Стряхивая с волос дождевые капли, Мансуров миновал эту толпу, прошел через стеклянную дверь и очутился в длинном, выложенном белым кафелем коридоре без окон. Под потолком коридора через равные промежутки сияли лампы дневного света. По обе стороны коридора с неравными интервалами тянулись ряды закрытых белых дверей. Запах дезинфекции, спирта и страданий ощущался здесь сильнее, чем в вестибюле, и к нему, постепенно набирая силу, примешивалась тоскливая вонь скверной больничной кухни. Время от времени Мансурову встречались сиротливо жавшиеся к стенам больничные каталки, на одной из развилок коридора он свернул не туда и оказался в темном тупике, сплошь заставленном инвалидными креслами. Их было много, целое стадо, и все они выглядели поврежденными, как будто недавно принимали участие в гонках на выживание. Когда глаза Мансурова привыкли к полумраку, он увидел, что тупик заканчивается стеклянной перегородкой с широкой, тоже стеклянной, двустворчатой дверью. И дверь, и перегородка изнутри были задернуты застиранными белыми занавесками с черными больничными клеймами, а на деревянной раме двери, вверху, под самым потолком, красовалась неприметная картонная табличка с короткой надписью: “Морг”. Мансуров повернулся к двери спиной и покинул тупик, стараясь двигаться без излишней спешки.

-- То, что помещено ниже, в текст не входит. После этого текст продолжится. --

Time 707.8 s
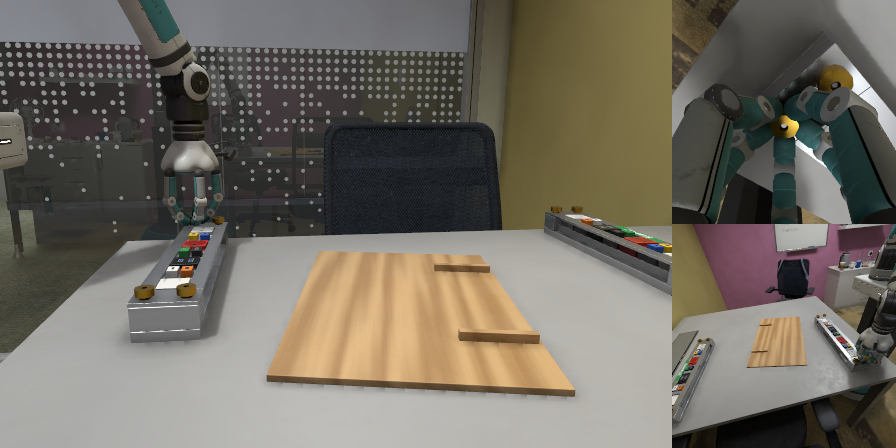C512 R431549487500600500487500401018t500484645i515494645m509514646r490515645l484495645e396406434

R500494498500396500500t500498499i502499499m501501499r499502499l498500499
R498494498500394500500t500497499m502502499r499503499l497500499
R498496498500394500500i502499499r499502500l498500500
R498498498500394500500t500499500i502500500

Он чуть было не прошел мимо туалета. То есть он прошел-таки мимо, но остановился и вернулся, привлеченный характерным запахом, который ни с чем нельзя спутать. Туалет располагался за дверью, на которой не было таблички. Непонятно, мужской это туалет или женский. Писсуар здесь был, но, поскольку второго туалета поблизости не усматривалось, Мансуров решил, что это помещение предназначено для персонала и используется лицами обоего пола. Кабинка здесь была всего одна, а на входной двери изнутри обнаружился испачканный засохшей краской шпингалет, что было очень кстати. Мансуров заперся, закурил и расстегнул “молнию” своей спортивной сумки.

Переодевание не отняло много времени. Мансуров закатал брюки так высоко, как только мог, и закрепил их наверху булавками. Под брюками у него были женские колготки — плотные, непрозрачные, хотя бы отчасти скрывавшие жесткую волосню на икрах. Сверху Мансуров надел жесткий от крахмала белый халат. Затем настала очередь белокурого парика и медицинской шапочки. Мансуров поправил перед зеркалом локоны парика, приладил шапочку, немного подумал и достал из сумки патрончик с губной помадой. Помада была жирная, губы от нее сделались тяжелыми, липкими и потеряли чувствительность. Мансуров пожалел женщин, вынужденных пользоваться этой дрянью изо дня в день, взял окурок, дымившийся на краю умывальника, и сделал торопливую жадную затяжку. Фильтр сигареты покраснел, как будто его обмакнули в открытую рану. Мансуров брезгливо поморщился и выбросил бычок в писсуар.

Он снова взглянул в зеркало. Из мутноватого, забрызганного грязной водой стекла на него смотрел ряженый — белая медицинская шапочка, дурацкие искусственные локоны до плеч, впалые щеки, острый, твердо обрубленный снизу подбородок, желваки на широких скулах, испачканный красной губной помадой узкий рот и острые темные глаза за толстыми линзами очков. В общем, сразу видно, что переодетый мужик. Впрочем, в последнее время развелось столько лиц неопределенного пола...

Сойдет, решил он. Да он и не мог принять никакого другого решения, потому что запасного плана у него не было. Даже этот план он придумал не сам. Был у него когда-то знакомый, который вот таким сомнительным способом проник в палату, где лежала после родов его жена. Его, конечно, обнаружили и с позором выставили вон, но жену поцеловать он успел, и положить на край одеяла принесенный под халатом букет успел тоже.